I'd like to know the standard names of different subtuples of $(P, W, R, V, w)$, defined below, so I can have a better understanding of textbooks and articles that talk about modal logic and so that I can explicitly distinguish the different possible consequence relations one might reasonably use in modal logic without making mistakes.
My question is threefold:
- What are the names for the different subtuples of $(P, W, R, V, w)$ in modal logic?
- Are there any variations in definitions that one might reasonably encounter in the wild and should pay special attention to?
- Is there a conventional way to refer to things that have a distinguished world?
As far as I know, relational models for modal logic have the following notion of truth. I choose as my primitive connectives $\neg, \to, \;\text{and}\; \lozenge$.

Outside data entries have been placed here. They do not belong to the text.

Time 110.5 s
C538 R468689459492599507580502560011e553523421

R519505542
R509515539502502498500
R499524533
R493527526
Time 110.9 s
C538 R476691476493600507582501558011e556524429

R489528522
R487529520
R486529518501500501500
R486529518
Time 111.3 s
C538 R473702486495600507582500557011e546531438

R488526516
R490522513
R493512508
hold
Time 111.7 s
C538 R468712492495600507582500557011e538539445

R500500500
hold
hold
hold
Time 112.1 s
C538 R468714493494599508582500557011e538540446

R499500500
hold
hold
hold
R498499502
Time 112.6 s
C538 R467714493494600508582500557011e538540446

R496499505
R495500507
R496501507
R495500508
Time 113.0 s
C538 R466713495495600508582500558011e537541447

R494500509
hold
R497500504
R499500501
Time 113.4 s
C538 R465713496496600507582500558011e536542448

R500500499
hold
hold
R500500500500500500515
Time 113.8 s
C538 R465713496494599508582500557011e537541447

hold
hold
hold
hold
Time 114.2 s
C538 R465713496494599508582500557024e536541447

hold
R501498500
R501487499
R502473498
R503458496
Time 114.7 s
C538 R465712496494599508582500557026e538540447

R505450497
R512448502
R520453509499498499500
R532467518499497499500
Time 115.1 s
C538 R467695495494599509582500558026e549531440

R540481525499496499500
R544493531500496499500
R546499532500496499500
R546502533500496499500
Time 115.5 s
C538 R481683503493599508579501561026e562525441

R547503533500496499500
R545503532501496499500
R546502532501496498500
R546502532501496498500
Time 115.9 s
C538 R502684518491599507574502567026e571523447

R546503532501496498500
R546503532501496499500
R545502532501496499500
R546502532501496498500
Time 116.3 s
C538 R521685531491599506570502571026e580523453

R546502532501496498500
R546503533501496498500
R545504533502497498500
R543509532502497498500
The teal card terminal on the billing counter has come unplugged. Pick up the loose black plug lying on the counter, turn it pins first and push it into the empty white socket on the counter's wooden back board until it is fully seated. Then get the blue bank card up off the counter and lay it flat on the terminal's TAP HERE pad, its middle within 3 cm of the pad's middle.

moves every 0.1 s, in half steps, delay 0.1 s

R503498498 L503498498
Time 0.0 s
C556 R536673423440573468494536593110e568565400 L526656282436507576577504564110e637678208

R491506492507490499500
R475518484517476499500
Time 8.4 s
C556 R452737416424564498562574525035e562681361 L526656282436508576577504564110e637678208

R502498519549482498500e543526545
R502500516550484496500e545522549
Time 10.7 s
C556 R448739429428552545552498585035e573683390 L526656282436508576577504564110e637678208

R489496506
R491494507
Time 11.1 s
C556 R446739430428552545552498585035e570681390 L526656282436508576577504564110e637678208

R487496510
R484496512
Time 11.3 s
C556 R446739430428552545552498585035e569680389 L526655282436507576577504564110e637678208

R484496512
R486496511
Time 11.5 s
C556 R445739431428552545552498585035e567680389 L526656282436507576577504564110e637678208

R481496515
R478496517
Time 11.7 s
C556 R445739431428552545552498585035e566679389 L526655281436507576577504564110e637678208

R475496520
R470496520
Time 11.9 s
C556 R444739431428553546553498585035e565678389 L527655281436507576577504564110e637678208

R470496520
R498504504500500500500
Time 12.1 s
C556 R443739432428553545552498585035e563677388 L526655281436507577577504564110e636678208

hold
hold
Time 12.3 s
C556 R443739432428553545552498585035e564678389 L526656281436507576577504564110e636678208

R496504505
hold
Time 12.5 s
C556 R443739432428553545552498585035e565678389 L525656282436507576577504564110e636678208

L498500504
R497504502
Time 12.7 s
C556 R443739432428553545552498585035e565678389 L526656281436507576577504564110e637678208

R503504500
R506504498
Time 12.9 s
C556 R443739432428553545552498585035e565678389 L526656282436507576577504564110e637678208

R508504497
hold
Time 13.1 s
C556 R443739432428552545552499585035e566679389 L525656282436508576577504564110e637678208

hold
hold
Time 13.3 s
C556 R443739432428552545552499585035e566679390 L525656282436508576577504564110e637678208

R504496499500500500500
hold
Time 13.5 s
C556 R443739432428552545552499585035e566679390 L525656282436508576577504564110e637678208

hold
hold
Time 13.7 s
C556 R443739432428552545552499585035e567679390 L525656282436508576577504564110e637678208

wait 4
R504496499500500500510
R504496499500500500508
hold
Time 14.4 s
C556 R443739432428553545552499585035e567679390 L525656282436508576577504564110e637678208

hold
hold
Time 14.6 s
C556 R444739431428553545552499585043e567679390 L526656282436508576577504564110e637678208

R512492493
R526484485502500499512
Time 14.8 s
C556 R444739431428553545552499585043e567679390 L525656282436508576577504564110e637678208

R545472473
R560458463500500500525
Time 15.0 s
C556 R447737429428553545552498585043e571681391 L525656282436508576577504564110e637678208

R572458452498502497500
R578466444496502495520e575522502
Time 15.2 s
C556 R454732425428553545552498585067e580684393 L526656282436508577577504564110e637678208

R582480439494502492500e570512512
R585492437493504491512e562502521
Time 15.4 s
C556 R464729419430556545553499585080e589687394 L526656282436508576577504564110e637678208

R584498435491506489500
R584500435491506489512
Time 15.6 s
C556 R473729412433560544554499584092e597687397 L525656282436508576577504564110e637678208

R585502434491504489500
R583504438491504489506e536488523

$$(P, W, R, V, w) \models A \;\; \textit{if and only if} \;\; \text{$V(w, A)$ is $1$ (i.e. $A$ holds at world $w$)}$$ $$ (P, W, R, V, w) \models \lnot \alpha \;\; \textit{if and only if} \;\; \text{it does not hold that $(P, W, R, V, w) \models \alpha$} $$ $$ (P, W, R, V, w) \models \alpha \to \beta \;\;\text{if and only if}\;\; \text{if $(P, W, R, V, w) \models \alpha$ then $(P, W, R, V, w) \models \beta$} $$ $$ (P, W, R, V, w) \models \lozenge \alpha \;\;\text{if and only if}\;\; \text{there exists a $u$ such that $wRu$ and $(P, W, R, V, u) \models \alpha$ } $$
I think the presentation above is standard. $P$ is, I think, seldom explicitly mentioned, but it does exist implicitly in standard presentations of the relational semantics of modal logic.
This is pretty straightforward, and looks a lot like the definition of truth in a first-order structure. I'm not using $\Vdash$ because I don't really know when to use it and I find systematically making an analogy with first-order logic helpful personally.
As far as I'm aware, the following terminology is standard:
- $P$ is my set of primitive propositions.
- $W$ is the set of possible worlds.
- $R \subset W \times W$ is the accessibility relation.
- $V$ is the valuation map. There's some (inconsequential) choice in exactly what type to give it. I like making it send pairs of worlds and primitive propositions to $\{0, 1\}$.
- $w$ is the distinguished world. I sometimes call it the start world but I think this is nonstandard.
After this things get fuzzy for me. I've picked up a few names for the different subtuples of $(P, W, R, V, w)$.
I call $(P, W, R, V, w)$ a pointed model because it has a distinguished world.
I call $(P, W, R, V)$ an unpointed model because it does not have a distingushed world.
I call $(W, R, w)$ a pointed Kripke frame.
I call $(W, R)$ an unpointed Kripke frame.
I don't think that the pointed/unpointed distinction is standard though.